Penyebab tinea cruris adalah sekelompok jamur bernama dermatofitosis. Pada kondisi normal, jamur ini hidup di kulit tanpa menimbulkan permasalahan.

Namun jika seseorang sering menggunakan pakaian yang basah dan berkeringat setelah berolahraga, kondisi kulit akan menjadi lembap dan memicu proses kembang biak jamur yang cepat. Akibatnya, area kulit akan mengalami iritasi dan terasa gatal. 

Selain sering banyak berkeringat, kondisi-kondisi berikut ini juga bisa menjadi faktor pemicu tinea cruris:

  • Kondisi panas dan lembap.
  • Mengalami kelebihan berat badan atau obesitas.
  • Menggunakan pakaian yang ketat.
  • Jarang mandi.
  • Sering kembali mengenakan pakaian yang sudah dipakai tanpa dicuci terlebih dulu, terutama pakaian dalam.
  • Sering saling meminjamkan handuk, pakaian, atau barang pribadi lain dengan orang lain.

Diagnosis

Untuk dapat mendiagnosis penyakit ini, dokter biasanya cukup melihat bentuk dan lokasi ruam pada kulit pasien. Selanjutnya, dokter akan bertanya mengenai gejala dan riwayat medis pasien sebelum melakukan pemeriksaan fisik.

Jika diperlukan, dokter akan menyarankan beberapa tes lanjutan berupa pengambilan sampel kulit atau biopsi. Sampel kulit kemudian akan diperiksa di bawah mikroskop guna mendeteksi jenis jamur yang menginfeksi kulit.

Pengobatan

Langkah pengobatan utama untuk tinea cruris adalah menggunakan obat antijamur. Obat ini bisa tersedia dalam bentuk oles maupun oral (minum). Clotrimazole, miconazole, dan terbinafine merupakan beberapa contoh obat yang mungkin diresepkan.
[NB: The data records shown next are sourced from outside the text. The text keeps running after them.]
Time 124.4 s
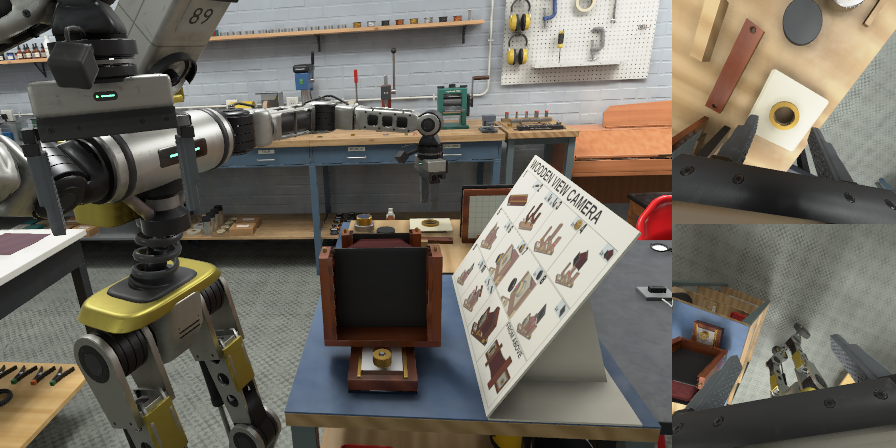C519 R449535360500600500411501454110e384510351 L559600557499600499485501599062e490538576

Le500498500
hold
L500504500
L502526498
Menggunakan obat antibiotik juga bisa dianjurkan jika diperlukan. Misalnya untuk mengobati dan/atau mencegah infeksi bakteri yang terjadi akibat pasien yang menggaruk area yang terkena jamur.

Selain obat-obatan di atas, Anda juga bisa menerapkan langkah-langkah berikut untuk mempercepat pemulihan infeksi jamur:

  • Cucilah area yang terkena infeksi jamur dengan sabun dan air hangat yang bersih.
  • Keringkan kulit yang terinfeksi dengan cermat, baik setelah mandi maupun berolahraga.
  • Ganti pakaian Anda setiap hari, khususnya pakaian dalam.
  • Gunakan pakaian yang longgar dengan bahan yang menyerap keringat.

Pencegahan

Tinea cruris dapat dicegah dengan cara-cara seperti berikut:

  • Mandi secara teratur. Langkah ini juga sebaiknya Anda lakukan segera setelah berolahraga atau mengeluarkan banyak keringat.
  • Setelah mandi, seka tubuh sampai benar-benar kering. Khususnya, area selangkangan.
  • Gunakan celana dalam berbahan katun yang tidak ketat
  • Hindari menggunakan pakaian yang ketat.
  • Jangan berbagi handuk, pakaian, atau barang pribadi lainnya dengan orang lain.
  • Jangan kenakan pakaian renang yang basah untuk waktu yang lama.
  • Jangan menyimpan pakaian yang lembap di dalam loker, lemari, atau tas. Ini bisa menjadi tempat pertumbuhan jamur.

Informasi Dokter

Kapan Harus Berkonsultasi dengan Dokter?

Segara berkonsultasi ke dokter jika Anda memiliki gejala-gejala tinea cruris.

Apa yang Perlu Dipersiapkan Sebelum Berkonsultasi dengan Dokter?

Saat Anda melakukan janji temu dengan dokter, siapkan beberapa pertanyaan berikut:

  • Bagaimana cara menyembuhkan penyakit ini?
  • Bagaimana cara mencegah penyebaran tinea cruris agar tidak semakin menyebar? 
  • Bagaimana cara agar infeksi tidak menyebar ke orang lain?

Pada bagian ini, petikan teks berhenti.